These are what we call the 'YMMV items.' Things that some people find in this work. We call them 'your mileage might vary' because not everyone sees these things in the same way. This starts discussions in the trope lists, a thing we don't want. Please use the discussion page if you'd like to discuss any of these items.
YMMV: Mega Man 2
Anti-Climax Boss: The Wily Alien is considerably easier than the Wily Machine fought beforehand. Also Wood Man, who has a fairly basic pattern even before you account for the fact that he has more weaknesses than any other boss in the series.
Even Better Sequel: One of the benchmark examples, to where at the least, the game is considered an improvement over the original in every way.
Complacent Gaming Syndrome: Most of the weapons in Mega Man 2 are very good, and the game is generally considered to have one of the better weapon sets. Of course, none of that matters considering the Metal Blade is just that broken. In fact, many players prefer to go after Metal Man first for this very reason.
Crowning Moment of Funny: Probably unintended but it's hard not to crack a smile when you consider that Bubble Lead, easily the single most useless item in the entire game (and possbily the series as a whole), turns out to be the only thing that can defeat the Wily Alien and essentially saves the day.
Crowning Music of Awesome: Virtually ALL of the tracks, but especially Dr. Wily Stage 1 (a.k.a. Okkusenman). This game has more remixed music tracks than any other game in the franchise!
Demonic Spiders: The Sniper Joe mecha-walkers. Giant monstrosities that replace the Giant Eyes from the first game. You're better off running into them to avoid fighting them — unless you have the Leaf Shield, two hits from which will destroy the walker, leaving just a normal Sniper Joe.
Game Breaker: The Metal Blade. It's a weakness to Bubble Man, Wood Man, Flash Man, Metal Man himself, and the second-to-last boss, not to mention it uses a ludicrously small amount of ammo per shot, meaning it would take a conscious effort to try and deplete it of ammo! Also, unlike any other weapon in the game, this one can be thrown in all eight directions, making it much easier to strike any Goddamned Bats. Plus it can cut through lesser enemies in a row.
The Tellys. They're small tube-like bots that infinitely respawn. Again, avoiding them unless you need resources is the best solution.
Pipis. Birds that drop eggs filled with about a dozen tiny birds that Zerg Rush you.
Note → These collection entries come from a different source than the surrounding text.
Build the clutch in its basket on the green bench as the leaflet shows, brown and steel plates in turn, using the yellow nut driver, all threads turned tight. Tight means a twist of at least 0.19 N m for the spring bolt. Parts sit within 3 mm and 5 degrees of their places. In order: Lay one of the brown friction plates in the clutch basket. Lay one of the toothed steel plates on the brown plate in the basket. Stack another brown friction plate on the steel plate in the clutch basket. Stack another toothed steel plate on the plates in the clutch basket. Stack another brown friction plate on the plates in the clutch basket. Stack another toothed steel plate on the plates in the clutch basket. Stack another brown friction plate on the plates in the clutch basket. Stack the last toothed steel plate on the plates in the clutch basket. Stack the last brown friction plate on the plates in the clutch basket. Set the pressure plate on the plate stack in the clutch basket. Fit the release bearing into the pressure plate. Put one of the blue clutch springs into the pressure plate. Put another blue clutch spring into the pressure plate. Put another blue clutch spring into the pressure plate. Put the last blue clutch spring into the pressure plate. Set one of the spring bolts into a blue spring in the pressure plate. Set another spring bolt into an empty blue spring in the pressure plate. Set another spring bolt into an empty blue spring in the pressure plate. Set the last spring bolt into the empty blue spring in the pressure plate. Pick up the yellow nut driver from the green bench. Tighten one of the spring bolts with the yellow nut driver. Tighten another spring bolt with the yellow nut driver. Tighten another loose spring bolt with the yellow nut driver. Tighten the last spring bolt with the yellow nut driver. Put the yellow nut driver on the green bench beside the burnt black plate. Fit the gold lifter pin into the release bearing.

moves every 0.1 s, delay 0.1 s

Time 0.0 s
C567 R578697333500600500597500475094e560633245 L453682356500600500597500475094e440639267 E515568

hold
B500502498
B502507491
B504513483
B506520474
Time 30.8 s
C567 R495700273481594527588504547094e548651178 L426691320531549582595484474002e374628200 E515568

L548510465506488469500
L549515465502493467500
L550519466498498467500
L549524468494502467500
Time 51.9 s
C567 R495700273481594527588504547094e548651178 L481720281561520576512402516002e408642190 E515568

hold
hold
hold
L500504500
The ones in the ladder portion of Crash Man's level are especially annoying, because they're impossible to avoid without the Leaf Shield or Metal Blade.
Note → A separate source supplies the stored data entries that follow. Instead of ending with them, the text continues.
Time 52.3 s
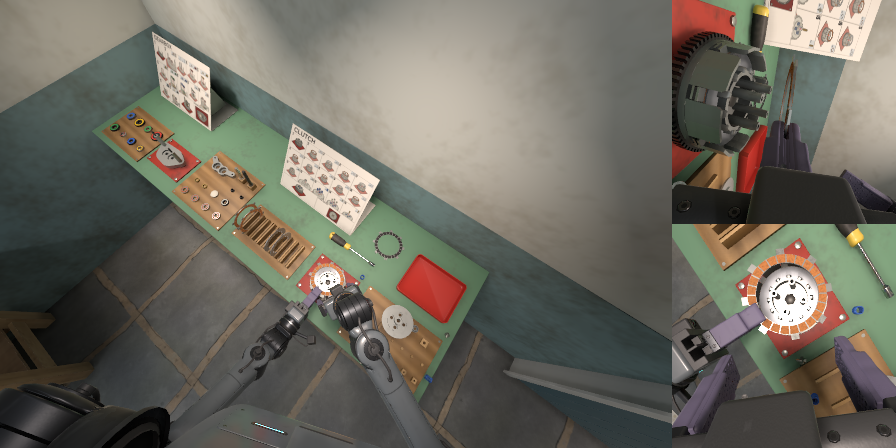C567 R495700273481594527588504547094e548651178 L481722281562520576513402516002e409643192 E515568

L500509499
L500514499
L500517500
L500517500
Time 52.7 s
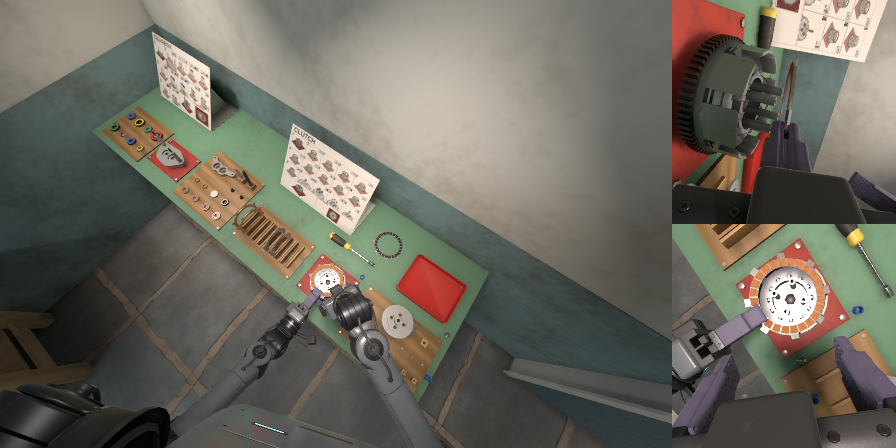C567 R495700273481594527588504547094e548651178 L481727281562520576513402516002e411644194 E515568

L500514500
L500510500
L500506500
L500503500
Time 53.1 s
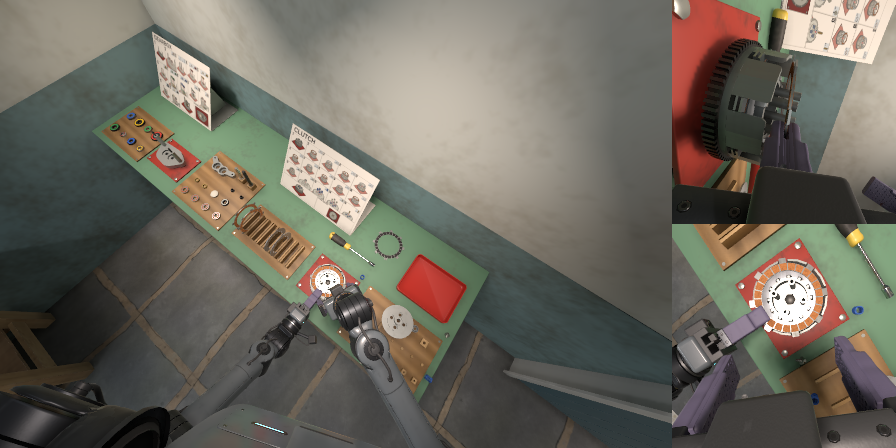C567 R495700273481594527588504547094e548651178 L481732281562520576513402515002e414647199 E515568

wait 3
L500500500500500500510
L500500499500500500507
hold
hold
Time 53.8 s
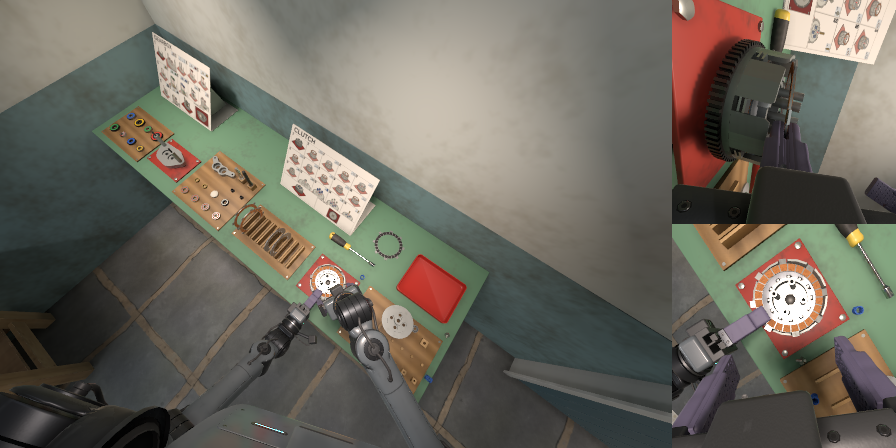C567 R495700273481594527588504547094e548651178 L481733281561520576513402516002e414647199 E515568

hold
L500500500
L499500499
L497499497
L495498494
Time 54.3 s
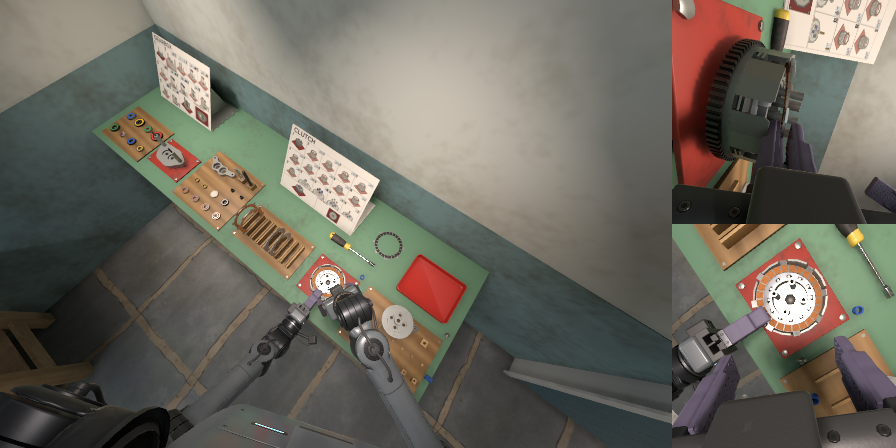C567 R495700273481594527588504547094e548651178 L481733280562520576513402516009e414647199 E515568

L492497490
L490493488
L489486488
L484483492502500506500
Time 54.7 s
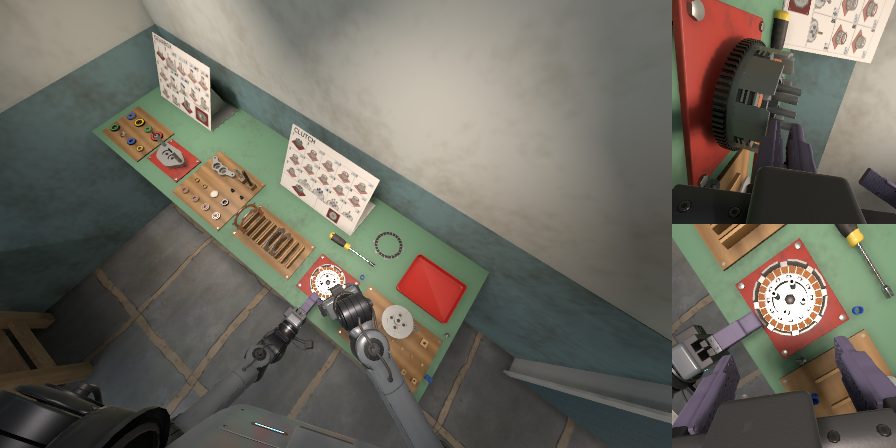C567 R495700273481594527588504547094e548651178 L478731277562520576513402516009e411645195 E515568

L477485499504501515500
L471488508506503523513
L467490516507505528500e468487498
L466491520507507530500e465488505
When the game is paused, Mega Man's vertical speed is set to zero. Repeatedly pausing the game during a long jump will make Mega Man "glide" diagonally instead of falling parabolically, allowing for much longer jumps.
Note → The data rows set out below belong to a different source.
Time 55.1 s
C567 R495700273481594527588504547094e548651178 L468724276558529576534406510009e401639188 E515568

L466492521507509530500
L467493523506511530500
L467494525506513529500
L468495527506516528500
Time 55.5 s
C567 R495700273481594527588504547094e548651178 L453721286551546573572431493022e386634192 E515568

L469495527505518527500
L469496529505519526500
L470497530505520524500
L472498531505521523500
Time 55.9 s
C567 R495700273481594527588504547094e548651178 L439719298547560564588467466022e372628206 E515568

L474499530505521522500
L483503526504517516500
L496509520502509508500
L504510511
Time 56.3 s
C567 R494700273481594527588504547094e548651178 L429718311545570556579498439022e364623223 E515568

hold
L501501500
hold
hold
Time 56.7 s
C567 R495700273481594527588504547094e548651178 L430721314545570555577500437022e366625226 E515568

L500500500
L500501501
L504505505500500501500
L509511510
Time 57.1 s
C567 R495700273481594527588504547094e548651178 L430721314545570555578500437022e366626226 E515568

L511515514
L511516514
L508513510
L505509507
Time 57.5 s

When pausing and unpausing, Mega Man will be in the "teleport" animation for a split second. During this time, Mega Man is invulnerable to all weapons. This glitch is the "Time Barrage" mentioned in the "I can't beat Air Man" song.
If the game is paused while Mega Man is equipped with a weapon that uses less than one bar of weapon energy per shot, unpausing the game will "reset" the bar he's currently on, thus giving potentially infinite weapon energy for those types. This helps make the Metal Blade even more of a Game Breaker than it already is.
One peculiar glitch can be triggered during the Air Man boss battle—if you use Item 1 near the door inside Air Man's room, it takes you to a glitchy, but playable combo of Air Man's stages sprites and the level layout of Skull Castle level 2. See it in action here.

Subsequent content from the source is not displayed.